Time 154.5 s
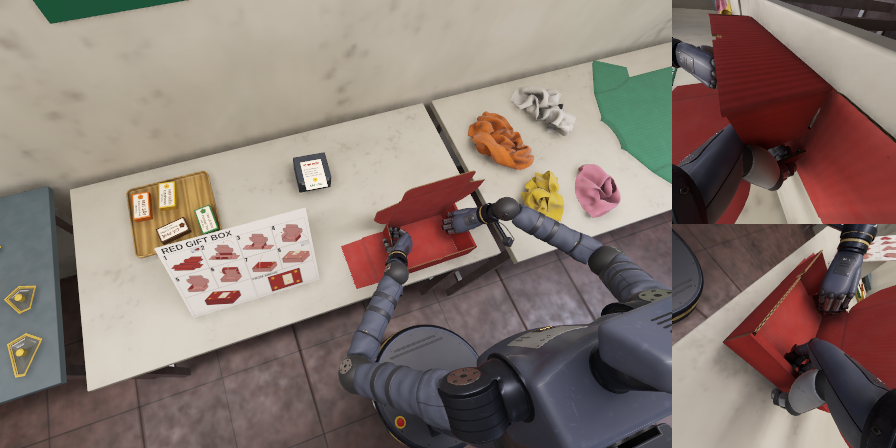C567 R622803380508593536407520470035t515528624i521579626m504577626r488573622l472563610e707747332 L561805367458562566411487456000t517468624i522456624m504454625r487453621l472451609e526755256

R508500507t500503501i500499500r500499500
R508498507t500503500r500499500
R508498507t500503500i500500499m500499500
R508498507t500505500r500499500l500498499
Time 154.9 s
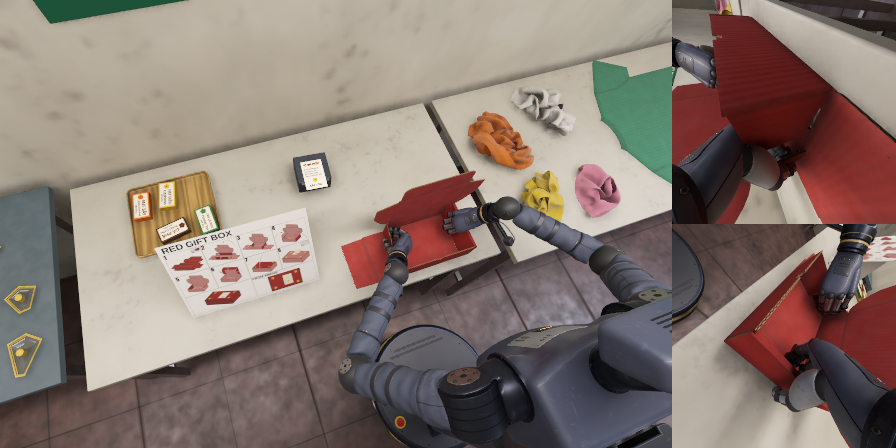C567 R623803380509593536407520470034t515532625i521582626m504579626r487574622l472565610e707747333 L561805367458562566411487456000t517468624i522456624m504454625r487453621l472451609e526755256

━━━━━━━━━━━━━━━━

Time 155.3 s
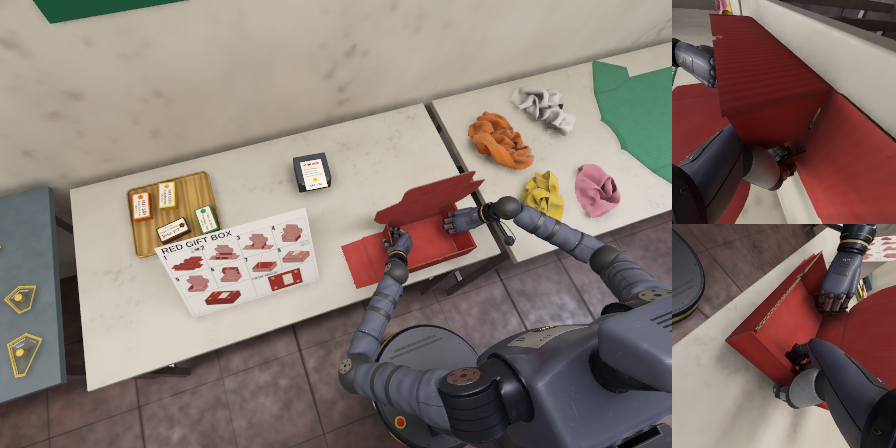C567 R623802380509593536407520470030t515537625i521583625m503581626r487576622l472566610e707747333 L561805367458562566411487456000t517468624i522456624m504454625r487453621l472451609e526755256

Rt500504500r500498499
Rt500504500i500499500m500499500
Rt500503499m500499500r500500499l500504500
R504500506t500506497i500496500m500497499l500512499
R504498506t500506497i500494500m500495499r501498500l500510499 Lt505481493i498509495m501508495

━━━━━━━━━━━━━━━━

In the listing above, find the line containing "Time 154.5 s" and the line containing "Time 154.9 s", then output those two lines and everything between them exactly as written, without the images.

Time 154.5 s
C567 R622803380508593536407520470035t515528624i521579626m504577626r488573622l472563610e707747332 L561805367458562566411487456000t517468624i522456624m504454625r487453621l472451609e526755256

R508500507t500503501i500499500r500499500
R508498507t500503500r500499500
R508498507t500503500i500500499m500499500
R508498507t500505500r500499500l500498499
Time 154.9 s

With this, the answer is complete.